As its name suggests, the main theme of this exhibition is the relationship between text and image. Broodthaers is a poet, at the age of forty he added the visual arts to his poetry, this relationship was of utmost importance. His first exhibition at Galerie St. Laurent in Brussels was a provocative and ironic gesture. The invitation read, "I also asked myself if I could sell something and achieve success. […] An idea of making something insincere came to my mind, and I immediately got down to work." In reality, however, things were more complicated than that.

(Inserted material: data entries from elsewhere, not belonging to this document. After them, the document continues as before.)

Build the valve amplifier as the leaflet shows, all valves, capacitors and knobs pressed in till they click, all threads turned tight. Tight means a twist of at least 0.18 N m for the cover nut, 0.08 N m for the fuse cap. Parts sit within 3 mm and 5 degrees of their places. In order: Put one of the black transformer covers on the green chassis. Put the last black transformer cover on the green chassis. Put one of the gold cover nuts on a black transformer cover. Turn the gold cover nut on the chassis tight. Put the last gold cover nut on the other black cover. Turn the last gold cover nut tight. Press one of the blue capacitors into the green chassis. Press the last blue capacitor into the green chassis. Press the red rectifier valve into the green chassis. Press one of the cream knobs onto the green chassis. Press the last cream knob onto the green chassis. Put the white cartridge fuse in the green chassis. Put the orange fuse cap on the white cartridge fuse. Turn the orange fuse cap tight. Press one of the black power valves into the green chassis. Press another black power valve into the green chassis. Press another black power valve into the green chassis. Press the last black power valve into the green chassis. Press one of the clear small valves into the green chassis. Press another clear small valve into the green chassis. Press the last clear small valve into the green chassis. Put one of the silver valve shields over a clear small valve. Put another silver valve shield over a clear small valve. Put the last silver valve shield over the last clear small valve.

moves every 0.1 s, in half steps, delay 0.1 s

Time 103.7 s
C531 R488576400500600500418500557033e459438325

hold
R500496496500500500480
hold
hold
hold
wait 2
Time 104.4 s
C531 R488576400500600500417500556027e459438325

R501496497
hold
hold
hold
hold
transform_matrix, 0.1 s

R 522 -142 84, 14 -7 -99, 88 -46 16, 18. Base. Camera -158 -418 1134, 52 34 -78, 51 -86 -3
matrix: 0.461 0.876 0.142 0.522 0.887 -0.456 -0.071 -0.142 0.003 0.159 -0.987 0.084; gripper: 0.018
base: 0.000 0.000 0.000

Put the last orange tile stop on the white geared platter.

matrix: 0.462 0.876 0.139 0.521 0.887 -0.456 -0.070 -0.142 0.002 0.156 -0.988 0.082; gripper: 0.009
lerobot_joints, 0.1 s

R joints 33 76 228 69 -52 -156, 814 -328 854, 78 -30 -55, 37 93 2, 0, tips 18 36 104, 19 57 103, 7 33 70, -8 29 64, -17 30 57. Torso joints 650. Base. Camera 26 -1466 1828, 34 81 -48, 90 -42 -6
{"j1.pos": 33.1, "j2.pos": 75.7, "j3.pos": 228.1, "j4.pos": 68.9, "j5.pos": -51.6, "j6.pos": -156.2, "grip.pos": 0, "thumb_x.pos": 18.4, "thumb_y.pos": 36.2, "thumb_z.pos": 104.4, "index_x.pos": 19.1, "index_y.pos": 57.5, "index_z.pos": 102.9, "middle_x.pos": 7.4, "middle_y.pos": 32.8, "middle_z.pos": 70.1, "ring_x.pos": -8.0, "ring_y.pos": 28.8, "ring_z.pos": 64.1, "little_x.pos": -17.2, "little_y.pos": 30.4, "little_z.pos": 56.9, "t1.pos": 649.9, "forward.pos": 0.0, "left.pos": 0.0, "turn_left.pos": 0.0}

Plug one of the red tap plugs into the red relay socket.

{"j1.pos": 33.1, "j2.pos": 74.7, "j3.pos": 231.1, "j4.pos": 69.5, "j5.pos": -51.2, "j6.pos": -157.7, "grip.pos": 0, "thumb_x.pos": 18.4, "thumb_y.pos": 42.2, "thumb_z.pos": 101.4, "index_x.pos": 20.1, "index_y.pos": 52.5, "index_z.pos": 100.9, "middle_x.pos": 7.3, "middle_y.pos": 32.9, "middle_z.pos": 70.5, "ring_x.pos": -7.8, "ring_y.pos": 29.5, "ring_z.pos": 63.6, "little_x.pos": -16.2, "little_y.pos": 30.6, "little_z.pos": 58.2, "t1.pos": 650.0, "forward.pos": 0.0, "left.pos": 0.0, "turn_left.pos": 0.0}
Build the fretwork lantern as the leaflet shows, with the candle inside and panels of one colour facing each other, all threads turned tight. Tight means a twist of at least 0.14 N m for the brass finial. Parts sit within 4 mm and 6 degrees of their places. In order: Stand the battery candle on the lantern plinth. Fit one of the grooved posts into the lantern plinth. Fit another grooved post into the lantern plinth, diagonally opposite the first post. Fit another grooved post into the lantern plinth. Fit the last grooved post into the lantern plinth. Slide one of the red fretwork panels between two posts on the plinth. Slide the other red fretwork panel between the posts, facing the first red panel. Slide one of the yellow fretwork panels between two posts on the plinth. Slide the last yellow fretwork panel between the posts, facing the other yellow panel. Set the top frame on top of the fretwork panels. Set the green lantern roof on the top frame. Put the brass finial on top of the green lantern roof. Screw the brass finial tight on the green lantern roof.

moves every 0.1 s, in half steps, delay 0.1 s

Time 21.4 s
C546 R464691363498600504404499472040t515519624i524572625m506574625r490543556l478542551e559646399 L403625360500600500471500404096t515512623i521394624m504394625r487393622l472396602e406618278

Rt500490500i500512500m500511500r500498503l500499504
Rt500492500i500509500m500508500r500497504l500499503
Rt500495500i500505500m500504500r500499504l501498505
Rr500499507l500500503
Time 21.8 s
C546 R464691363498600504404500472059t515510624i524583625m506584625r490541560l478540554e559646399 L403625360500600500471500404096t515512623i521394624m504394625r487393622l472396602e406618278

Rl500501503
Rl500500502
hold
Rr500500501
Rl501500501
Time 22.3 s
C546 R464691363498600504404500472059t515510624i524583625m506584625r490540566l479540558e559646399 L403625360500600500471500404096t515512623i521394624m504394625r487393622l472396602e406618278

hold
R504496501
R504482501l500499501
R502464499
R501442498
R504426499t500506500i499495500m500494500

As you enter the Skylight Gallery, you will see a row of panels featuring black rectangles to your left. This 1969 work is named after a famous poem by the French symbolist poet Stéphane Mallarmé, Un coup de dés jamais n'abolira le hasard (A throw of the dice will never abolish chance). Why was Mallarmé so important to Broodthaers? And why the Throw of the Dice in particular? This poem, written in 1897 and only published in 1914, consists of twenty pages of free verse presented in a very unusual way: words in different fonts are separated by randomly long spaces and caesurae, lines are not aligned and distance between them varies. The words of a poet acquire a clear and distinct visual form. Broodthaers saw it as example of poetry entering the physical space and becoming part of the visible and tangible reality. This important idea had a huge influence on him and is key to understanding many of his works. The blackout rectangles that obscure the words of Mallarmé and create an elegant black-and-white pattern are a logical development of the French poet’s gesture. Text is fully assimilated by the physical space and becomes a visual work like any other.